I will now copy and paste some words I wrote the other day about hypothetical concerns:
... if he's really in crappy shape and isn't physically capable of being in attendance, Arkansas might have some issues on offense. Petrino has called his own plays for as long as I've been paying attention to stuff like that and doesn't even have the option of continuity since O-coordinator Garrick McGee left to take the head coaching job at UAB about five months ago.

The guy who took McGee's spot: Paul Petrino. Whether that's a good thing or not is pretty tough to say given that the large majority of his career had been spent working right under Bobby until he went to Illinois and had one pretty good year in 2010 (45th in yardage) and one pretty crappy one in 2011 (85th in yardage). Those data points are (a) wildly variant and (b) have to be filtered through the stink of Ron Zook strategory, which means you should probably pay them even less attention than you would normally pay a tiny sample of unrelated numbers. Woo.

Fortunately for Arkansas, this probably won't be relevant at all; I type just to hear the soothing sound of my fingers punching keys. The most likely scenario (IMO) involves Bobby Petrino healing/recovering sufficiently to be back to his relative norm by July for fall camp, which yay happy times. The alternative scenario involves the healing/recovering thing not going so well and Arkansas getting stuck with some undesirable decisions about its 2012 coaching staff, specifically who's gonna be in charge of it.
The latter decision has already been made: Taver Johnson, who was hired just a couple months ago as assistant head coach/linebackers coach, is now the interim dude in charge. He came from Ohio State (he was cornerbacks coach under CheatyPants McSweaterVest) and therefore might be a coach-destroying witch. He's also never been as much as a coordinator, which isn't a guarantee of failure but isn't a typical road to awesomeness either. It's highly unlikely he'll end up with the permanent job under any circumstances other than a Petrino firing followed by a BCS(-ish) season. The relevance of that is extremely debatable given that he might not ever coach a game at Arkansas; it's an observation that you can absorb/ignore as you like. The point is that there's no definitively capable replacement for Petrino as coach or O-coordinator, so Arkansas's status is heavily dependent on his.

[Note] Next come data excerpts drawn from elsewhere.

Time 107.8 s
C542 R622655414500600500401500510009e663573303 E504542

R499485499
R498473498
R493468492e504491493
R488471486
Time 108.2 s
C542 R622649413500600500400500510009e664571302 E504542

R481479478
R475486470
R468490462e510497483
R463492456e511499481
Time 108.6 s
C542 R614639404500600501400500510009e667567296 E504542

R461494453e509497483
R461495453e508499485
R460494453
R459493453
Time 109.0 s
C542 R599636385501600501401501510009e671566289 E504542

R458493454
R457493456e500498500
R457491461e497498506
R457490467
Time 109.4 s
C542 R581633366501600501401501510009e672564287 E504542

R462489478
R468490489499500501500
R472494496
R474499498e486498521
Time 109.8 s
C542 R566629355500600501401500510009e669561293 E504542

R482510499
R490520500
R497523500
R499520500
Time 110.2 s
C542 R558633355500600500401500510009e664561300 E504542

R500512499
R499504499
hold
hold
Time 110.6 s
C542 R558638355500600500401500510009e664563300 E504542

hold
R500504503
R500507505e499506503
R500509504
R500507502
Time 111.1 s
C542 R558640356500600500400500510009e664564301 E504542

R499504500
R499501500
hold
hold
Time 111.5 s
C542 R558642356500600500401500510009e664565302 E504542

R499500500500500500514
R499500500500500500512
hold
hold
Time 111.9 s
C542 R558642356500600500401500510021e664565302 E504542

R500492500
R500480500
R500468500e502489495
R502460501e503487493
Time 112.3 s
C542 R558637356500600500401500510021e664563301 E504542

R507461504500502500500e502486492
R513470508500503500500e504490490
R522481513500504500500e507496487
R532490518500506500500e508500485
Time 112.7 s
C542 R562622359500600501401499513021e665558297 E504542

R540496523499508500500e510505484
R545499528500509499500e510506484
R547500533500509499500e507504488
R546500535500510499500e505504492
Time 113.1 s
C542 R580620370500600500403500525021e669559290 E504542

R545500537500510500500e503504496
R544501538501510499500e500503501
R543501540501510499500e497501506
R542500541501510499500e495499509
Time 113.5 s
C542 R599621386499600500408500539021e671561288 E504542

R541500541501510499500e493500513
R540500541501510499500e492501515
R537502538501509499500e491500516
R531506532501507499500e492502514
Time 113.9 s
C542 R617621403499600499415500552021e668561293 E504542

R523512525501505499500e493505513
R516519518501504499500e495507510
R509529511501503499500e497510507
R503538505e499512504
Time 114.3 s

I offer no predictions here other than a conclusion by the end of spring practice (if for no other reason than Jeff Long's desire to not pull at his necktie for an indefinite amount of time), at which point an announcement will be made, Bobby Petrino will sit in front of a bunch of people with this look on his face ...

... and those people will then write a bunch of stuff urging me to THINK OF THE CHILDREN or give him his personal space or whatever.

You can now fast-forward to the end. You're welcome.